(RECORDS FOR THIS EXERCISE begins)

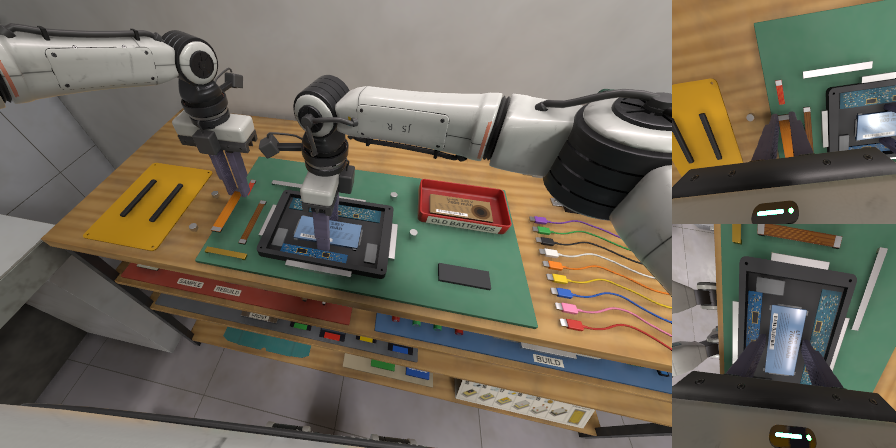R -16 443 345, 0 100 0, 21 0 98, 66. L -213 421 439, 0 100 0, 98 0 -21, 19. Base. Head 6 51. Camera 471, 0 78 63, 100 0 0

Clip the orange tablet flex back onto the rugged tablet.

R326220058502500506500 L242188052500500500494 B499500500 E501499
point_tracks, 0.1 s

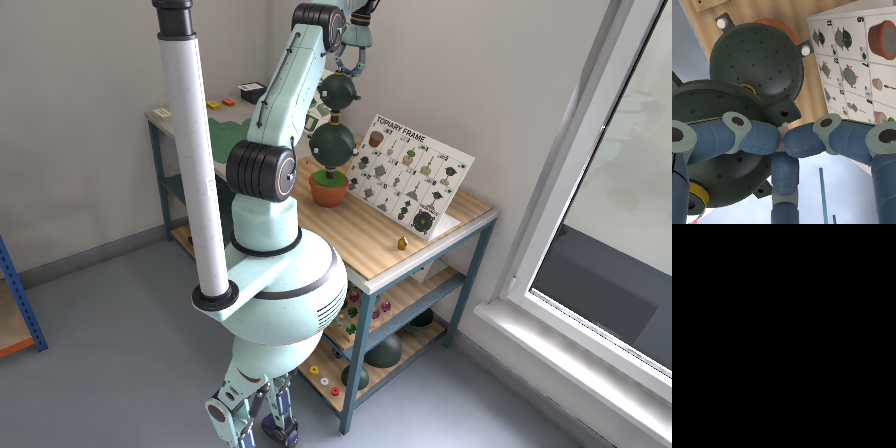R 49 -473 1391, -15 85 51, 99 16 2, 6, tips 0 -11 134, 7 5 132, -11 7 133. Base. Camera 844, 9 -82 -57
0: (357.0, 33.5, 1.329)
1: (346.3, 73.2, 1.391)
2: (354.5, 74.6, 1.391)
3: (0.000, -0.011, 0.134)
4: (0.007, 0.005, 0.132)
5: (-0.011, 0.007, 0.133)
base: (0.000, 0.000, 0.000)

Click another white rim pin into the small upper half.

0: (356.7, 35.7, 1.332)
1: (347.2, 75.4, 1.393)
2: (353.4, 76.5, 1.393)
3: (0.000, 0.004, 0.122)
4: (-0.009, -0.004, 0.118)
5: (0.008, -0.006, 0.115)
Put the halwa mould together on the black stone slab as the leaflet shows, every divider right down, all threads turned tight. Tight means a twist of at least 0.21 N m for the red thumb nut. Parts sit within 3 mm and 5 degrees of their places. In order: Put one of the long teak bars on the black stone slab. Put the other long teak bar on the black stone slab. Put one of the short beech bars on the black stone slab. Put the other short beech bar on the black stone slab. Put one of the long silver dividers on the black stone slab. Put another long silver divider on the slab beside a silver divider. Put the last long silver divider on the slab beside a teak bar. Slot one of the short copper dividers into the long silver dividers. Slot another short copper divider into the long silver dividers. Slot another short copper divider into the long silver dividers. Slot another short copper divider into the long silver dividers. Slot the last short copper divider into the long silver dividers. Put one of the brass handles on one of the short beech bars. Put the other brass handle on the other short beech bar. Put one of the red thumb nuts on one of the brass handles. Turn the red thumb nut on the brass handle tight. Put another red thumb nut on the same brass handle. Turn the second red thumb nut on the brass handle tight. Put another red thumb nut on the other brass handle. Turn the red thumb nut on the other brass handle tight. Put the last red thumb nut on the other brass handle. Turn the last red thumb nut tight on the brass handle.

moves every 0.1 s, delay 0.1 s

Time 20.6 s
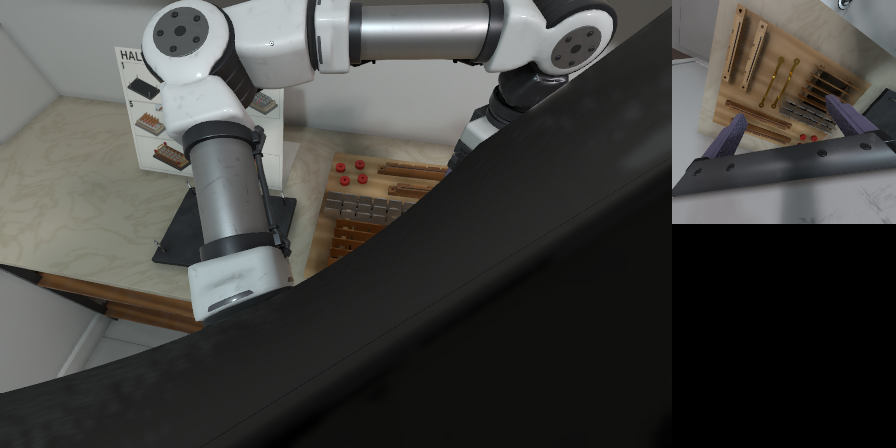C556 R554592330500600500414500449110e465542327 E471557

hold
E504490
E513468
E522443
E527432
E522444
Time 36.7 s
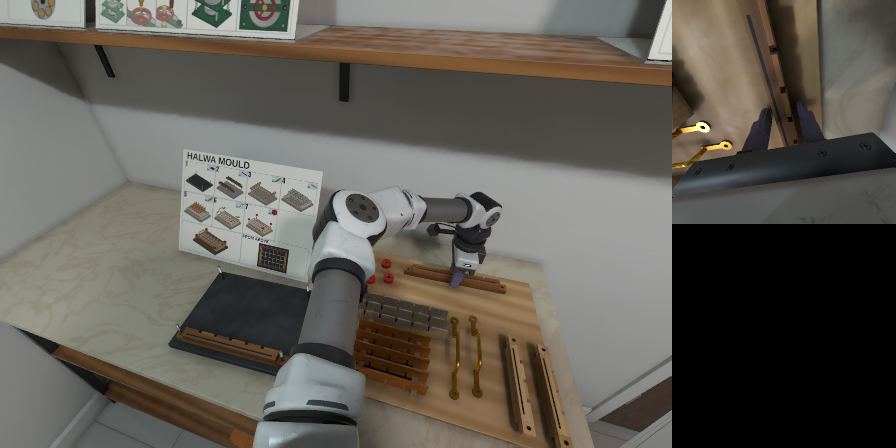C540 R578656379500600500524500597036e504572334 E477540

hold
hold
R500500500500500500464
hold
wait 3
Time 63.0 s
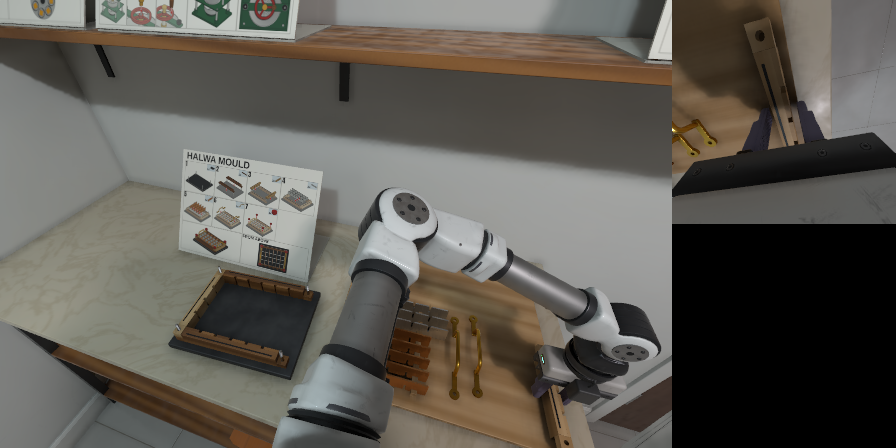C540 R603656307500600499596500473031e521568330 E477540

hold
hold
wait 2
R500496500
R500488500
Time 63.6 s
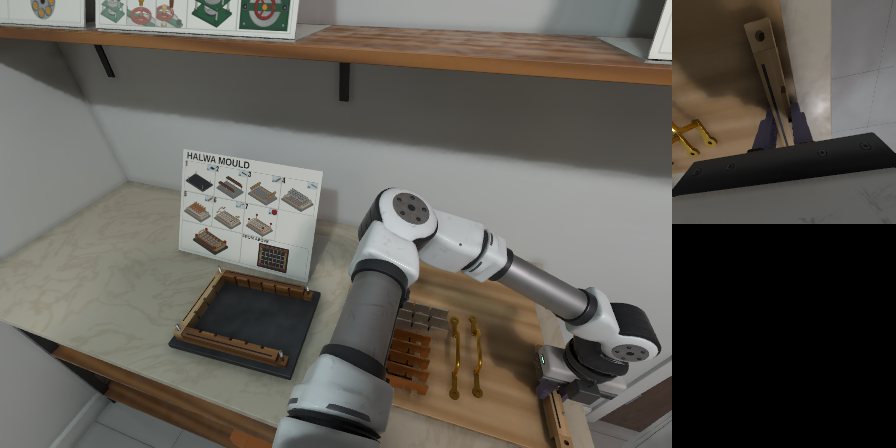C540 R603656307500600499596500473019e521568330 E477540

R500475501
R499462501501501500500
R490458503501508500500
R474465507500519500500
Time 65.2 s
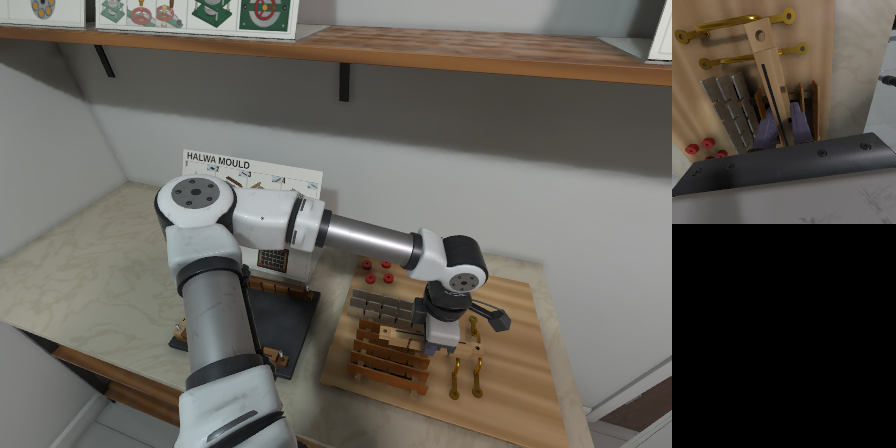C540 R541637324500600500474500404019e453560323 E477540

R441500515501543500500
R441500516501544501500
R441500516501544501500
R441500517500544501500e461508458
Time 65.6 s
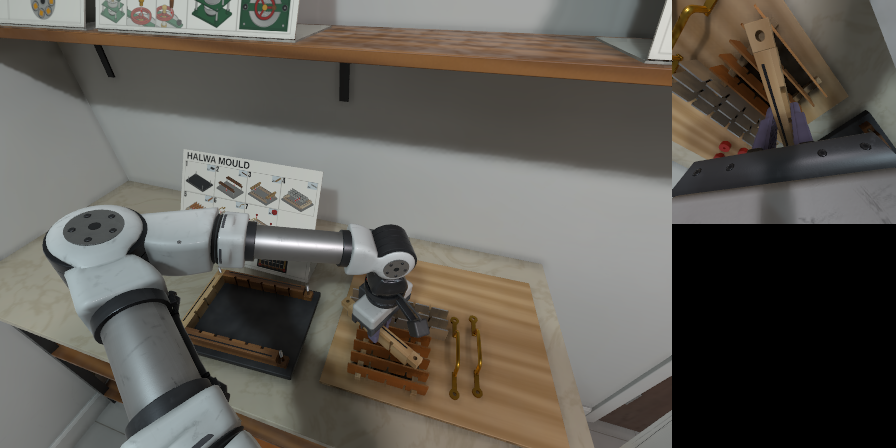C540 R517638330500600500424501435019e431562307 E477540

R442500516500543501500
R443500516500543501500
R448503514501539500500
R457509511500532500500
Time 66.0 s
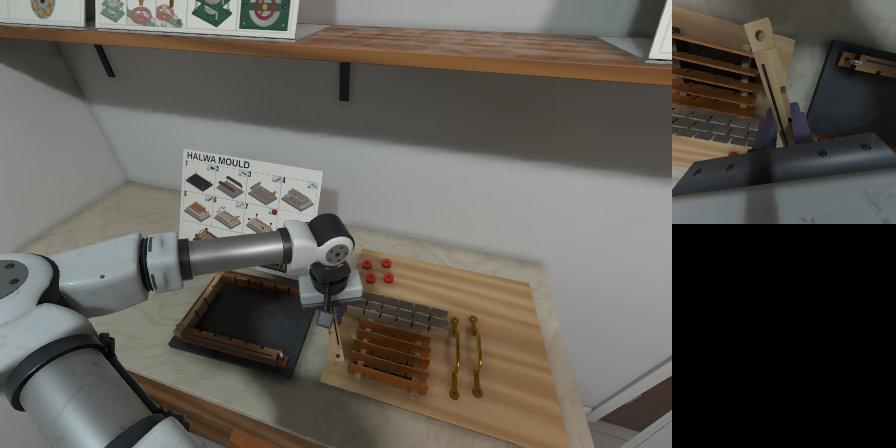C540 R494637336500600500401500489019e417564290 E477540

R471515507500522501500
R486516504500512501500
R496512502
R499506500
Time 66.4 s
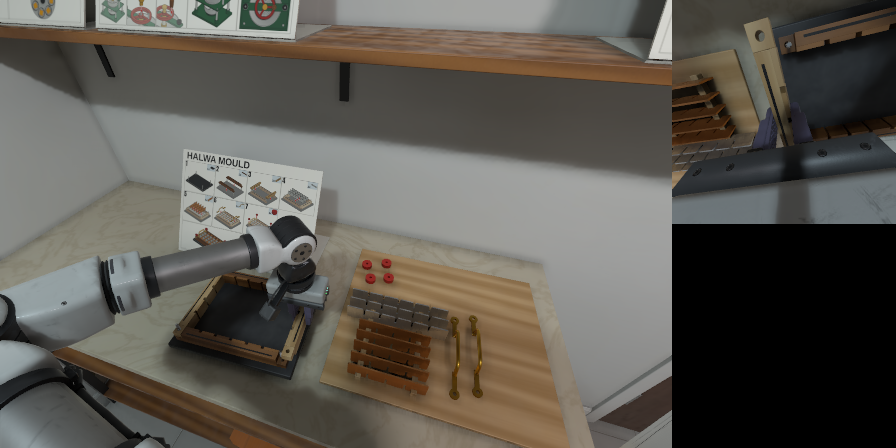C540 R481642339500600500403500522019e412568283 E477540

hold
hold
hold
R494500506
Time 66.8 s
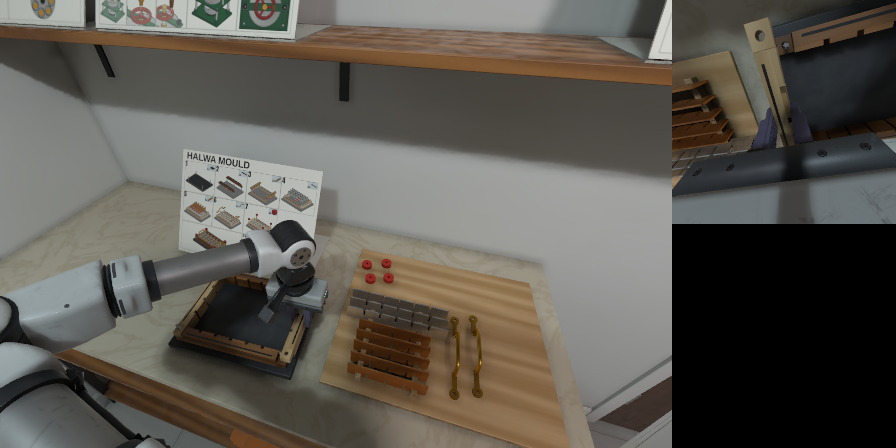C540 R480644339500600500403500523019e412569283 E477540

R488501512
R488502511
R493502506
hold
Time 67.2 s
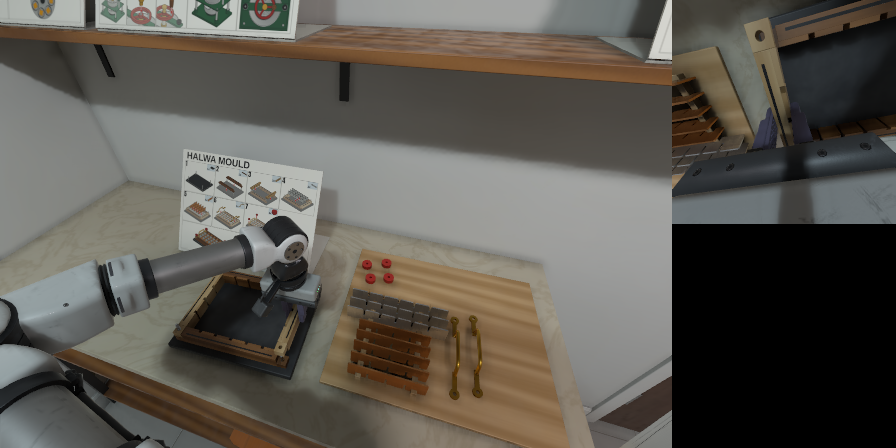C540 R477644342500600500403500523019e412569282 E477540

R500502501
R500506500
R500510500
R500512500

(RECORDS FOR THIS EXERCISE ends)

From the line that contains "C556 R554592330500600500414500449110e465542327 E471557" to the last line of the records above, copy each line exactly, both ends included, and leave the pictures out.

C556 R554592330500600500414500449110e465542327 E471557

hold
E504490
E513468
E522443
E527432
E522444
Time 36.7 s
C540 R578656379500600500524500597036e504572334 E477540

hold
hold
R500500500500500500464
hold
wait 3
Time 63.0 s
C540 R603656307500600499596500473031e521568330 E477540

hold
hold
wait 2
R500496500
R500488500
Time 63.6 s
C540 R603656307500600499596500473019e521568330 E477540

R500475501
R499462501501501500500
R490458503501508500500
R474465507500519500500
Time 65.2 s
C540 R541637324500600500474500404019e453560323 E477540

R441500515501543500500
R441500516501544501500
R441500516501544501500
R441500517500544501500e461508458
Time 65.6 s
C540 R517638330500600500424501435019e431562307 E477540

R442500516500543501500
R443500516500543501500
R448503514501539500500
R457509511500532500500
Time 66.0 s
C540 R494637336500600500401500489019e417564290 E477540

R471515507500522501500
R486516504500512501500
R496512502
R499506500
Time 66.4 s
C540 R481642339500600500403500522019e412568283 E477540

hold
hold
hold
R494500506
Time 66.8 s
C540 R480644339500600500403500523019e412569283 E477540

R488501512
R488502511
R493502506
hold
Time 67.2 s
C540 R477644342500600500403500523019e412569282 E477540

R500502501
R500506500
R500510500
R500512500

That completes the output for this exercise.